第三十章 【世祖 注釈】〔両儀老人訳〕
第三十章
【世祖 注釈】〔両儀老人訳〕
道をもって人主を佐(たす)くるは、兵をもって天下に強いざれ、その事、好く還る。師の処(お)るは荊棘、生ず。大兵の後、必ず凶年有り。
〔道をして指導者を助けようとするのであれば、戦争をして良い世の中にしようとしてはならない。道に外れる行為は自分に還ってくるものである。軍隊の働くところは土地も人心も荒廃してしまう。大きな戦争のあった後には必ず善くないことが起きるものである〕
「好く還る」とは、兵が帰って来て報告をするということである。兵が駐屯しているところでは民政が適切に行われることがない。そうであれば田も荒れてしまう。殺気が勝ることになって、その年の収穫がだいなしになる。
善は果たすのみ。あえてもって強を取らず。
〔善なる行為はそれを行うのみで、あえてそれを相手に強制することはない〕
善く兵を用いる者は、結果を出すものである。敵に勝つことができるものである。やむを得ない場合を除いては「強」を取ることはない。
果たして矜(ほこ)るなく、果たして伐(ほこ)るなく、果たして驕ることなく、果たして已むを得ず、果たして強ることなし。
〔善を行っても相手に誇ることはないし、自慢もしない。驕ることもないし、ただ当然のこととして行うのみであり、何ら相手に求めることはない〕
「矜」らないのは、その能力である。「伐」ないのは、その功績である。「驕」らないのは、その勢いである。そうしたものを果たしても、常に自分からやったというのではなく、やるべきことであるかた行っただけなのである。これが結果を出して(果)、強きを取ることのない道なのである。
物、壮なればすなわち老いる。これを不道と謂う。不道は早く已(や)む。
〔なんでも盛りを迎えれば次には老いへと向かう。これは道によるあり方ではない。
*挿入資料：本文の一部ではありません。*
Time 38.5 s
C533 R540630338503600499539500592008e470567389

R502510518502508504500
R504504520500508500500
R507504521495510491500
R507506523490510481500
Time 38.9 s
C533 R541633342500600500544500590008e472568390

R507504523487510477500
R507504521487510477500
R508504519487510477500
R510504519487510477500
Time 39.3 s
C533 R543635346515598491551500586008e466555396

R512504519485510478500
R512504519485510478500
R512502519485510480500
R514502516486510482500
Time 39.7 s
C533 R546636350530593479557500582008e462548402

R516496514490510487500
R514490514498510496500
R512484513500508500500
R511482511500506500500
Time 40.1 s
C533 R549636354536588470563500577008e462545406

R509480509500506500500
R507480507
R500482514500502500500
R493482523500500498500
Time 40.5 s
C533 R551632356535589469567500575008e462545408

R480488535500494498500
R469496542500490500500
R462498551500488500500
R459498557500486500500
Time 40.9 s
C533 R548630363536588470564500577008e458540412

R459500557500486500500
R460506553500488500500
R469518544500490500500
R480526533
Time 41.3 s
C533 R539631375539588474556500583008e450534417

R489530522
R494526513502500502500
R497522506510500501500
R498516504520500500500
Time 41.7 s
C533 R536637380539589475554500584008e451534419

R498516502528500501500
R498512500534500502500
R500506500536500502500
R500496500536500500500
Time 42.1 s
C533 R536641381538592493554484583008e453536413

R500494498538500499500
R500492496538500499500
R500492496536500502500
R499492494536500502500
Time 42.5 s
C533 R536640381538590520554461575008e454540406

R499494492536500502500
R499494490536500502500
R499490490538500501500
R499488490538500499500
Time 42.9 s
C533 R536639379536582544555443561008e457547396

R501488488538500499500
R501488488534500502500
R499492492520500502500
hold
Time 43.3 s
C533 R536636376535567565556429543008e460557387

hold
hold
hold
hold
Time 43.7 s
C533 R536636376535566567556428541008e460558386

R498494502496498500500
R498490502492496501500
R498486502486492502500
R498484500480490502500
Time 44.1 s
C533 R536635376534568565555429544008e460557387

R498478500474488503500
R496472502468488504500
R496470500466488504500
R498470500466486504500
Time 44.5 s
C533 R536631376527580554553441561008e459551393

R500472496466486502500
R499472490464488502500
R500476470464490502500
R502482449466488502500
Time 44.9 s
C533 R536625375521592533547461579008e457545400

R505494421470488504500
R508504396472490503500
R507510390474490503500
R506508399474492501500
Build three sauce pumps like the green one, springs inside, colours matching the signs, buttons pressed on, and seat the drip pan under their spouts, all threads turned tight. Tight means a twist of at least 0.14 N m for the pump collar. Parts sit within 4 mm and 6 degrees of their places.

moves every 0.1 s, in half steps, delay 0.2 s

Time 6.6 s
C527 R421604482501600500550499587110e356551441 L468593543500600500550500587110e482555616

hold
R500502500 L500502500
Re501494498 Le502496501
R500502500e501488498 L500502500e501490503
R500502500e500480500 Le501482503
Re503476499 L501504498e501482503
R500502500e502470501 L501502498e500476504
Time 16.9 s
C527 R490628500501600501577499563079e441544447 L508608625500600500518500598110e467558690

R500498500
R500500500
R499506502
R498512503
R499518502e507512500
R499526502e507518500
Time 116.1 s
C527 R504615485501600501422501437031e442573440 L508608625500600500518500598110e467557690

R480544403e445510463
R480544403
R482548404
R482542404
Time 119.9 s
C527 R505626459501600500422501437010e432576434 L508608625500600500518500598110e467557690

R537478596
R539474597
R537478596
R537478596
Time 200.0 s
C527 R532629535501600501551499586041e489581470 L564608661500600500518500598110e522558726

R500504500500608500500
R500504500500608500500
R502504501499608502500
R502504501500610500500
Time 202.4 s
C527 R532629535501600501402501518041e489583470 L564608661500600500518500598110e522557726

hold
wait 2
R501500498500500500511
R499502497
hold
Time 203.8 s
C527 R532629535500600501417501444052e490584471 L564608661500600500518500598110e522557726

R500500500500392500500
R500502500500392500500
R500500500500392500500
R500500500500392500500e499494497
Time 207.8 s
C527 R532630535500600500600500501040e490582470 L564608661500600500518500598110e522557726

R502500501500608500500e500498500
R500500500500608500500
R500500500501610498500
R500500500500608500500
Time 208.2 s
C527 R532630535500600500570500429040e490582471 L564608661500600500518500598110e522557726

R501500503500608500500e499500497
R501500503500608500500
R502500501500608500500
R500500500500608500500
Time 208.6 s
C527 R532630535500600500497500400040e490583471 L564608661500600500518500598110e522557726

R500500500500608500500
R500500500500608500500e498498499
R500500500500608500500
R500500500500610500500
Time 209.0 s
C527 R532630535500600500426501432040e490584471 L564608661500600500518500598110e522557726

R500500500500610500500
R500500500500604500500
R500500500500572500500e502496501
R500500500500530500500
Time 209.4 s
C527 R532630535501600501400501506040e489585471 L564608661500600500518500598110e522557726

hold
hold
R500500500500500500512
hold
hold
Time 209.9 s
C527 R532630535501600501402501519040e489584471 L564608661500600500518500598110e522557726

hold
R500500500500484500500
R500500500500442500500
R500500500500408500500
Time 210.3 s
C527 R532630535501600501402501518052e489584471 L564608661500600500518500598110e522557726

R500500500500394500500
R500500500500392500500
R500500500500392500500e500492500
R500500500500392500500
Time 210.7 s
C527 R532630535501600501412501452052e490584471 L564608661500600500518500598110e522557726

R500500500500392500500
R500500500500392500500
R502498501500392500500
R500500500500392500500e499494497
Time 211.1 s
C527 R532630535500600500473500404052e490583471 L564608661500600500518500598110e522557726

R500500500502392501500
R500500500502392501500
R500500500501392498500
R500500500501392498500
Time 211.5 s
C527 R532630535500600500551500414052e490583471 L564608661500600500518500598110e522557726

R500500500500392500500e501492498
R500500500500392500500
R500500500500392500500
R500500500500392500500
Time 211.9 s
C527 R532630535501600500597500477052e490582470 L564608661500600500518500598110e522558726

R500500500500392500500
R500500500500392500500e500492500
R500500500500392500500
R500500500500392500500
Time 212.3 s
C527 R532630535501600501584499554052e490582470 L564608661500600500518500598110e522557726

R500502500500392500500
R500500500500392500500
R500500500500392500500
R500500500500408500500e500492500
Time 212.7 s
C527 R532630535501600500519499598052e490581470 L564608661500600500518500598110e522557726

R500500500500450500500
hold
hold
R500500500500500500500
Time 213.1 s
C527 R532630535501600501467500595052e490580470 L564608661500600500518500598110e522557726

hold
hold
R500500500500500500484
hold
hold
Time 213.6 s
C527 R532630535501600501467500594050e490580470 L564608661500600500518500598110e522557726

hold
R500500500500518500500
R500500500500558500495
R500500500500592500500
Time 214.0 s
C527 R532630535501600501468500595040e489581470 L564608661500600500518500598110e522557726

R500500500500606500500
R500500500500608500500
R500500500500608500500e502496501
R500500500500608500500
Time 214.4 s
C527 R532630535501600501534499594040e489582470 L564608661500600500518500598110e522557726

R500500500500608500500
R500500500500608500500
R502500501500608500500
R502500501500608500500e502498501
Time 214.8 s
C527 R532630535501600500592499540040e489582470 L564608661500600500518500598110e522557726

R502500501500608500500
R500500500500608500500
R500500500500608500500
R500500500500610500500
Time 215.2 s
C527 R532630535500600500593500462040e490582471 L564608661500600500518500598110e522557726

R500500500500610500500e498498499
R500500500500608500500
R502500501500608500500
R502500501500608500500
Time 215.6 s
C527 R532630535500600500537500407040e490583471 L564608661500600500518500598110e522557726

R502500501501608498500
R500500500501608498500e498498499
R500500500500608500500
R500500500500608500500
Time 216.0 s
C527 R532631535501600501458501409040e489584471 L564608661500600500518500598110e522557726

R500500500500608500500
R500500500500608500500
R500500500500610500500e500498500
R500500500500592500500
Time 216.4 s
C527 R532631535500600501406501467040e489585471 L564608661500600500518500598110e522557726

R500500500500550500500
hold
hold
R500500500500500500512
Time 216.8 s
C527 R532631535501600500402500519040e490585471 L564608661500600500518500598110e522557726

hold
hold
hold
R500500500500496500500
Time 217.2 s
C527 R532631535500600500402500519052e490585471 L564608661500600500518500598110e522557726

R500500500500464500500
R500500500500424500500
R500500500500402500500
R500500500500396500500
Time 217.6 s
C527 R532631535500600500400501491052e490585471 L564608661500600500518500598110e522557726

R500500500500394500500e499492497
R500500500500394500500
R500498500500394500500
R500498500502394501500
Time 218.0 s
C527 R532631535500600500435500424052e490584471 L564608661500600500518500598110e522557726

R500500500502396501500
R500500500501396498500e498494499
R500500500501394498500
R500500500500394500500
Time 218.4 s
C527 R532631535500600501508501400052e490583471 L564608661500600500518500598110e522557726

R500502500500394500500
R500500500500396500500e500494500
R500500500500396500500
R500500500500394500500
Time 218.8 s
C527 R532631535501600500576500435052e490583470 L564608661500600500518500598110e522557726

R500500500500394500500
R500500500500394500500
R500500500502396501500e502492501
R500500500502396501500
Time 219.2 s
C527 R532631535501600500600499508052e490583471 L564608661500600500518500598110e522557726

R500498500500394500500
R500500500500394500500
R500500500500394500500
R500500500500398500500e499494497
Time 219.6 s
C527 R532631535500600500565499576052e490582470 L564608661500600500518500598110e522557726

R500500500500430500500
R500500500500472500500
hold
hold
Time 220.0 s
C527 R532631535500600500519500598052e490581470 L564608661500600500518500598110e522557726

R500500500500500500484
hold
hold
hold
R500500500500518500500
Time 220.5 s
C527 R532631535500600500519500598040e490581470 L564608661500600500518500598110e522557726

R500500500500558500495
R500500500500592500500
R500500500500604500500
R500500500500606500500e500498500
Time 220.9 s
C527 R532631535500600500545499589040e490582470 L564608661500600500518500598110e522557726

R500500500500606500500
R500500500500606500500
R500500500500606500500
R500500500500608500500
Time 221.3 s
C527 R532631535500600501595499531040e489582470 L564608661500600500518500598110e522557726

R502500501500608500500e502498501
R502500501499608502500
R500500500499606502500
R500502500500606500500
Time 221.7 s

こうした一時の栄えを見ている道ではないあり方は長く続くことはない〕
「物、壮なればすなわち老いる」とは、物において当然そうなるべきことである。つまり「道」なのである。ここでは柔を守って強と為すことを重視すべきである(柔だけに偏してそれを失うのではなく、強だけに偏してそれを失うこともない。柔の中に強を認めてバランスよく柔と強を使う)。そうなれば「道」より外れることはない。